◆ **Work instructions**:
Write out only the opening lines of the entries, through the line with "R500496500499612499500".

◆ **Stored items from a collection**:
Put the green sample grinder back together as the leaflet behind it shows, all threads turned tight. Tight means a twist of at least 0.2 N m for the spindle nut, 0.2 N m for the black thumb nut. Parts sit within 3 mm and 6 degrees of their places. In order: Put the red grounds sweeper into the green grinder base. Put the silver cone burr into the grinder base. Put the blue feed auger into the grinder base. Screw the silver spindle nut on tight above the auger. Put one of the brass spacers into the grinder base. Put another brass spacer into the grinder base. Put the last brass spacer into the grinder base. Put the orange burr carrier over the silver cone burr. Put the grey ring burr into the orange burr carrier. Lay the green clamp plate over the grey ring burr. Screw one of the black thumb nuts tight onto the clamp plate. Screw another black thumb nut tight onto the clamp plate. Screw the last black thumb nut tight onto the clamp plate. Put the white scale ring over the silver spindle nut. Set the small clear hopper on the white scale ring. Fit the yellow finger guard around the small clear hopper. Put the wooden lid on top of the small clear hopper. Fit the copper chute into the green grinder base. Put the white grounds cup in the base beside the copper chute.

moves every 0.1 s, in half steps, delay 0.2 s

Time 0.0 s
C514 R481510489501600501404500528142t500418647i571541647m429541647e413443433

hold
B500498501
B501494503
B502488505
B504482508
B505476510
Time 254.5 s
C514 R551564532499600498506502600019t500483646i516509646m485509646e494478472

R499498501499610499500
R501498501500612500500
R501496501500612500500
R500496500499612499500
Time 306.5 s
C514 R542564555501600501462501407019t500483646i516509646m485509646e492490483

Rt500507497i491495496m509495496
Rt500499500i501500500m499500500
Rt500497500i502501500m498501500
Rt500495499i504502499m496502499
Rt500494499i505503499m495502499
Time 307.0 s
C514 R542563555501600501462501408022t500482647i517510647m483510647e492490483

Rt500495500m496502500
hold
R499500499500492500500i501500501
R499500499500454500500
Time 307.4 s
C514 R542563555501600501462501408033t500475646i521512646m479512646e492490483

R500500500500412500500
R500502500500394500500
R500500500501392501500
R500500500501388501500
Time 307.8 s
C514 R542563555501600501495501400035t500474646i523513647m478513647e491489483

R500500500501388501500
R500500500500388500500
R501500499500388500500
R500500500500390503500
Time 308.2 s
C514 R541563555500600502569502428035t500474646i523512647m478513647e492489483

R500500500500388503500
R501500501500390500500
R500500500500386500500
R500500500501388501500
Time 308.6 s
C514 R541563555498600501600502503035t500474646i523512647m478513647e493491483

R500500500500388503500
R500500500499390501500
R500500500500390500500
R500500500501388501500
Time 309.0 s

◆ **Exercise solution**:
Put the green sample grinder back together as the leaflet behind it shows, all threads turned tight. Tight means a twist of at least 0.2 N m for the spindle nut, 0.2 N m for the black thumb nut. Parts sit within 3 mm and 6 degrees of their places. In order: Put the red grounds sweeper into the green grinder base. Put the silver cone burr into the grinder base. Put the blue feed auger into the grinder base. Screw the silver spindle nut on tight above the auger. Put one of the brass spacers into the grinder base. Put another brass spacer into the grinder base. Put the last brass spacer into the grinder base. Put the orange burr carrier over the silver cone burr. Put the grey ring burr into the orange burr carrier. Lay the green clamp plate over the grey ring burr. Screw one of the black thumb nuts tight onto the clamp plate. Screw another black thumb nut tight onto the clamp plate. Screw the last black thumb nut tight onto the clamp plate. Put the white scale ring over the silver spindle nut. Set the small clear hopper on the white scale ring. Fit the yellow finger guard around the small clear hopper. Put the wooden lid on top of the small clear hopper. Fit the copper chute into the green grinder base. Put the white grounds cup in the base beside the copper chute.

moves every 0.1 s, in half steps, delay 0.2 s

Time 0.0 s
C514 R481510489501600501404500528142t500418647i571541647m429541647e413443433

hold
B500498501
B501494503
B502488505
B504482508
B505476510
Time 254.5 s
C514 R551564532499600498506502600019t500483646i516509646m485509646e494478472

R499498501499610499500
R501498501500612500500
R501496501500612500500
R500496500499612499500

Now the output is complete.